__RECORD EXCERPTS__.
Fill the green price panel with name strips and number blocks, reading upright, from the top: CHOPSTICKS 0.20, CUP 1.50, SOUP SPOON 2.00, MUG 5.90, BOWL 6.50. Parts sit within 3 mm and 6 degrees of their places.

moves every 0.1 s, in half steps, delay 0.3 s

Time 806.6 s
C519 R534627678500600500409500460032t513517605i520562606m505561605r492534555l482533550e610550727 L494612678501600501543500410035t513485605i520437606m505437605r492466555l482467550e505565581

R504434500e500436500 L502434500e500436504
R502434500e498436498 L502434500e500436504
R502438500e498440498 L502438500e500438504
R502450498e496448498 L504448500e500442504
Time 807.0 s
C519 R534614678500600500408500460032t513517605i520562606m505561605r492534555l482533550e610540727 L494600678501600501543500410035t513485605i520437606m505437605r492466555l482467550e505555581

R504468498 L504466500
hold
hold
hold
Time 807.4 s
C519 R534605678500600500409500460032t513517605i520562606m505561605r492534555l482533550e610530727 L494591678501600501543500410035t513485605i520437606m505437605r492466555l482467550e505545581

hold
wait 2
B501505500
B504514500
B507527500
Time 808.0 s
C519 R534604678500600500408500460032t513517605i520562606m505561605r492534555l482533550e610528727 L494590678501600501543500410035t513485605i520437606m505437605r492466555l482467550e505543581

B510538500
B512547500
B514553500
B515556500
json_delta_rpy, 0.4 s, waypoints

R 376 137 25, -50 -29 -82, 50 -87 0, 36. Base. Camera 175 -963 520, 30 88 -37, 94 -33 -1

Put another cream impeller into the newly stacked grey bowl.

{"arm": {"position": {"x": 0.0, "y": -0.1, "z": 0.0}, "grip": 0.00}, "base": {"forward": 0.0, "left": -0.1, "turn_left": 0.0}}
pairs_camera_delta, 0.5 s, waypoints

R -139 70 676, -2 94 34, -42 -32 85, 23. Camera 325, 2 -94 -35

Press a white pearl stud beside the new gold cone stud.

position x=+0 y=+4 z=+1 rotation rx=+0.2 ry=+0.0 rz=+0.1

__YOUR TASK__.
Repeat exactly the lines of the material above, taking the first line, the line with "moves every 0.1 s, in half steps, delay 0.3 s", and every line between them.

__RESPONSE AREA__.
Fill the green price panel with name strips and number blocks, reading upright, from the top: CHOPSTICKS 0.20, CUP 1.50, SOUP SPOON 2.00, MUG 5.90, BOWL 6.50. Parts sit within 3 mm and 6 degrees of their places.

moves every 0.1 s, in half steps, delay 0.3 s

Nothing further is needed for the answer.